じゃぁベネデッタの方はどうかって言うと、これが絶妙で、バーホーベン監督は彼女の幻視や奇跡については限りなく黒に近いグレーに描いているのです。

ベネデッタは自分が助けキスをされたバルトメロアとの関係を深めていくわけですが、修道院の中にはプライベートルームはないし、そもそも同性愛は罪、というか(女性の同性愛は)「ない物」とされていた時代。そんな時にベネデッタの手足に聖痕が現れ、聖女として修道院長に上り詰めたことでプライベートルームを手に入れ、バルトメロアとの性愛に溺れていくわけですね。

その後も、彼女に都合が悪くなったり、矛盾点をツッコまれたりすると奇跡が起きたり、キリストが彼女に乗り移って修道女や修道院長、司祭や教皇大使を責めるんですよ。

それだけ見ると「ベネデッタやってんなー」って思うんですが、でも彼女と、バルトメロアや修道院長、俗物の司祭や教皇大使では決定的に何かが違うように描かれているし、そんな彼女の姿がどこかイエス・キリストに重なって見えるように演出されているわけです。

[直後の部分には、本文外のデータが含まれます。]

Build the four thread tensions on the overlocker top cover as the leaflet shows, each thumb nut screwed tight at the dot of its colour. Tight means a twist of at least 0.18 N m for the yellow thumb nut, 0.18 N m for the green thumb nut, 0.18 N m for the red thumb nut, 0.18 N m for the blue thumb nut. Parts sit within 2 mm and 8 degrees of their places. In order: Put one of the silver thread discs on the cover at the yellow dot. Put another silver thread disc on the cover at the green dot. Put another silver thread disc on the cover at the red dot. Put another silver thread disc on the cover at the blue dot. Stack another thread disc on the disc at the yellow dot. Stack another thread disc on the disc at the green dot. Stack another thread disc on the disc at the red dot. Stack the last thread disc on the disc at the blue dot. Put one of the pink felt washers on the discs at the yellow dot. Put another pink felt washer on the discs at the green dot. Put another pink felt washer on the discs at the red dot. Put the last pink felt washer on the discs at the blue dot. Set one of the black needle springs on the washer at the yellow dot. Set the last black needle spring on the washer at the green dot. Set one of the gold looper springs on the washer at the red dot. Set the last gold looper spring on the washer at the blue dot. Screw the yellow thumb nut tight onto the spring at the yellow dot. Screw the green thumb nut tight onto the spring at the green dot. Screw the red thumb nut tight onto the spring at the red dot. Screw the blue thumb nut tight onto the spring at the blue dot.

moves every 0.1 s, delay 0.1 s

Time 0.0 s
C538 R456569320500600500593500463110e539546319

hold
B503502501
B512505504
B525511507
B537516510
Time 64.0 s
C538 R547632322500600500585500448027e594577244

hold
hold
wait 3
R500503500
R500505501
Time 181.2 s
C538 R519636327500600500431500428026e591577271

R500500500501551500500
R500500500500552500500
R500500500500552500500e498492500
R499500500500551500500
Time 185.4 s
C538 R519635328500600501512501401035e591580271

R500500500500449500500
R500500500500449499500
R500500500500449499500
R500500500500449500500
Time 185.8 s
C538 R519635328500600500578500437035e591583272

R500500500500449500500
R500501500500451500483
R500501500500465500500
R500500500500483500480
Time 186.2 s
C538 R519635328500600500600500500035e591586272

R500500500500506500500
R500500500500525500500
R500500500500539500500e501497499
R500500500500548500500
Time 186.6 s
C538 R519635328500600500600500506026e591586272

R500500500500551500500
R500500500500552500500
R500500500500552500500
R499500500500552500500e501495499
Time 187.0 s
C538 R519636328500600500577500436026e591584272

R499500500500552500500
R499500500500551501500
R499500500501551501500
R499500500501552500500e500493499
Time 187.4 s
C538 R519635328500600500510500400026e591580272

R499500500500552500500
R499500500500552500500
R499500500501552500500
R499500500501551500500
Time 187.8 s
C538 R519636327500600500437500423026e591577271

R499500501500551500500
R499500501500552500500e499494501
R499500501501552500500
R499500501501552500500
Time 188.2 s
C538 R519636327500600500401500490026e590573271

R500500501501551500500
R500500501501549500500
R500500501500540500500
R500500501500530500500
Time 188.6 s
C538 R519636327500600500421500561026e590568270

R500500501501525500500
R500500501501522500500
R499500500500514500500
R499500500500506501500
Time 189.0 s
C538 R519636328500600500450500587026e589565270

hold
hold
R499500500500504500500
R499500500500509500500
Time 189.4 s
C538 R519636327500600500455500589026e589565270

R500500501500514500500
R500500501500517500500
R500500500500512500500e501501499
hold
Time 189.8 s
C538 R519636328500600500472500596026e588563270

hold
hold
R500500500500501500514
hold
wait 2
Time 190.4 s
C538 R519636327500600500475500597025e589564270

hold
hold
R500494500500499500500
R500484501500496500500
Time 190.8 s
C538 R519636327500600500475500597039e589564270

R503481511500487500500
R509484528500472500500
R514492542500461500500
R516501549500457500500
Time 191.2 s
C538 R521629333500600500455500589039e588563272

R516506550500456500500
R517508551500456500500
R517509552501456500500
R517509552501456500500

そうした「信仰について」という、ある意味で高尚なテーマと、いかにもナンスプロイテーション(尼僧や女子修道院を主題にしたエッチなジャンル映画)的な俗っぽさが並列に描かれているところも含め、やっぱバーホーベン作品は一筋縄ではいかないなーって思うし、この作品を撮ってる時ってバーホーベン80歳ですからね。

こんなにパワフルで生命力に溢れた瑞々しい作品を撮る80歳のお爺ちゃんマジヤバいって思いましたよ。

現在はレンタルではあるようですが、幾つかの配信サービスで配信れているようなので、興味のある方は是非!!